See now that's one of the misconceptions. ANNs are not modelled on the brain, not anymore and not ever since the poor single-layer Perceptron which itself was modelled after an early model of neuronal activation. What ANNs really are is algorithms for optimising systems of functions. And that includes things like Support Vector Machines and Radial Basis Function networks that don't even fit in the usual multi-layer network diagram particularly well.

It's unfortunate that this sort of language and imagery is still used abundantly, by people who should know better no less, but I guess "it's an artificial brain" sounds more magical than "it's function optimisation". You shouldn't let it mislead you though.

>> Taking a position that neural networks cannot ever result in strong AI is as blind as taking a position that they must.

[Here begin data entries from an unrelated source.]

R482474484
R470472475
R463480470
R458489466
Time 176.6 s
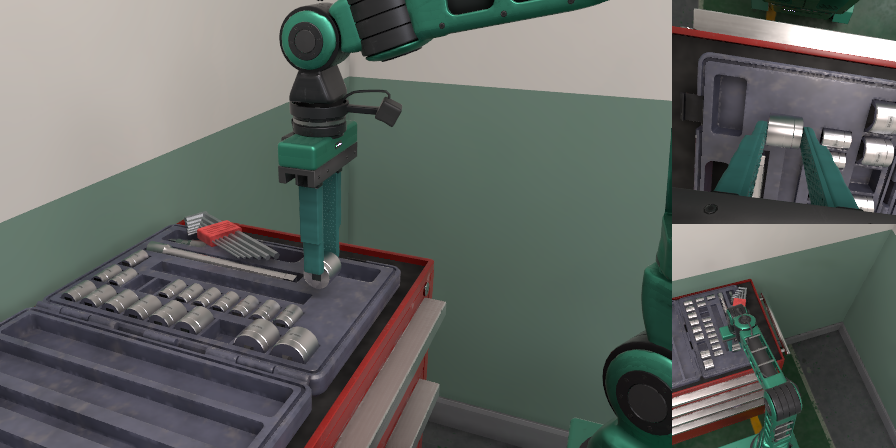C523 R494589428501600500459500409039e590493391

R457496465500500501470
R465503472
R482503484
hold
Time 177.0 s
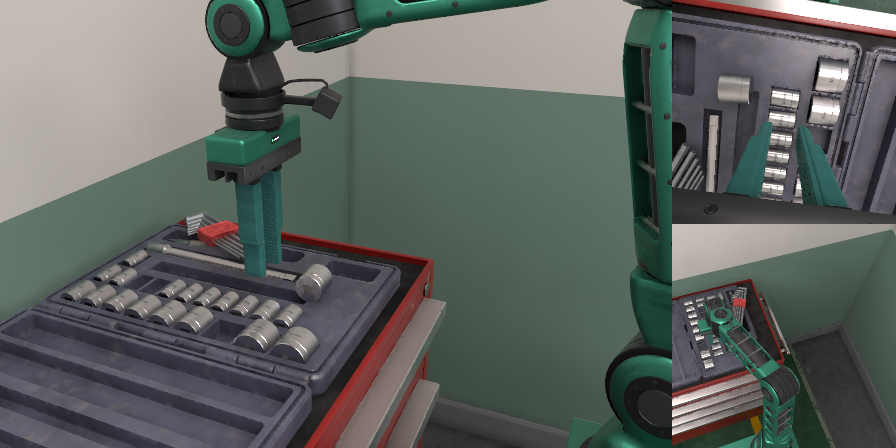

I don't agree. It's a subject that's informed by a solid understanding of the fundamental concepts - function optimisation, again. There's uncertainty because there's theoretical limits that are hard to test, frex the fact that multi-layer perceptrons with three neural layers can learn any function given a sufficient number of inputs, or on the opposite side, that non-finite languages are _not_ learnable in the limit (not ANN-specific but limiting what any algorithm can learn) etc. But the arguments on either side are, well, arguments. Nobody is being "blind". People defend their ideas, is all.




Convolutional neural nets are the most accurate model of the ventral stream, numerically speaking. See work by Yamins, DiCarlo etc.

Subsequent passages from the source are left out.